Fig. 3 shows the averaged BER of the received I&Q channels against the preamplifier input power at the receiver. The minimum BER was 2.8·10-5 for the receiver configuration with fixed transformation (2). With adaptive transformation ((3) combined with [12]) the best measured BER was 7.3·10-5. For both receivers the PRBS could be detected until the preamplifier input power was set below -52 dBm.

For comparison the BER performance of a receiver with a 90° hybrid is also shown in Fig. 3. It can be seen that the receiver sensitivity is about 1 dB higher than for the 3×3 coupler and fixed transformation function in the receiver. This results from non-ideal coupling ratios in the 3×3 coupler. In contrast, the 90° hybrid allows control of coupling ratios as well as phase shift. For the 3×3 coupler receiver with adaptive transformation the receiver sensitivity is the same as with 90° hybrid because the algorithm compensates for the non-ideal 3×3 coupler – but only for low preamplifier input power levels.

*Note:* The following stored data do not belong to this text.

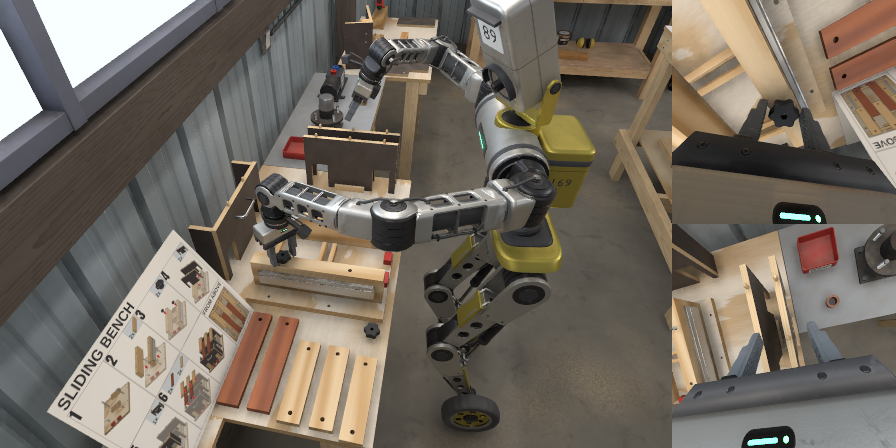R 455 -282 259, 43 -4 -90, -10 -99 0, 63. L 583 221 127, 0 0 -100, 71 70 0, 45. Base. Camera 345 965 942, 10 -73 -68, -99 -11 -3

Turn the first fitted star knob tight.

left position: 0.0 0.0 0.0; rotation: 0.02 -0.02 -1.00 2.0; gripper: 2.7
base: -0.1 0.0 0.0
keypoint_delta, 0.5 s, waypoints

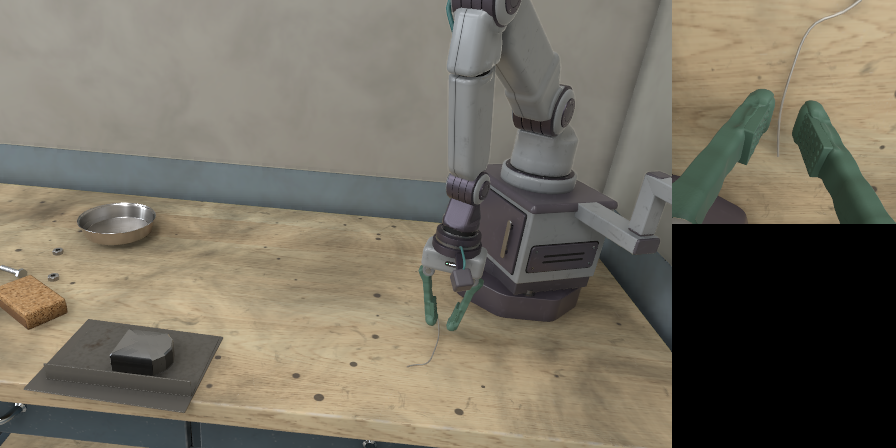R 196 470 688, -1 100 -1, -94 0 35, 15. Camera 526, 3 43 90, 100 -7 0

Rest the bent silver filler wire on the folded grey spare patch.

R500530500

The BER floor is higher than for the receiver with hard-wired transformation function. Very recently, the same effect showed up after the system was re-engineered to track fast polarization fluctuations in a polarization-multiplexed QPSK transmission. A hardware error in the ADC-FPGA interface was then found, and eliminated. This has brought down the BER floors. We are confident that the same would hold for this 3×3 coupler experiment but can not test it because the system is needed for ongoing other experiments.

 figure: Fig. 3.

Fig. 3. Measured BER vs. preamplifier input power for 1.4 Gbit/s synchronous QPSK transmission.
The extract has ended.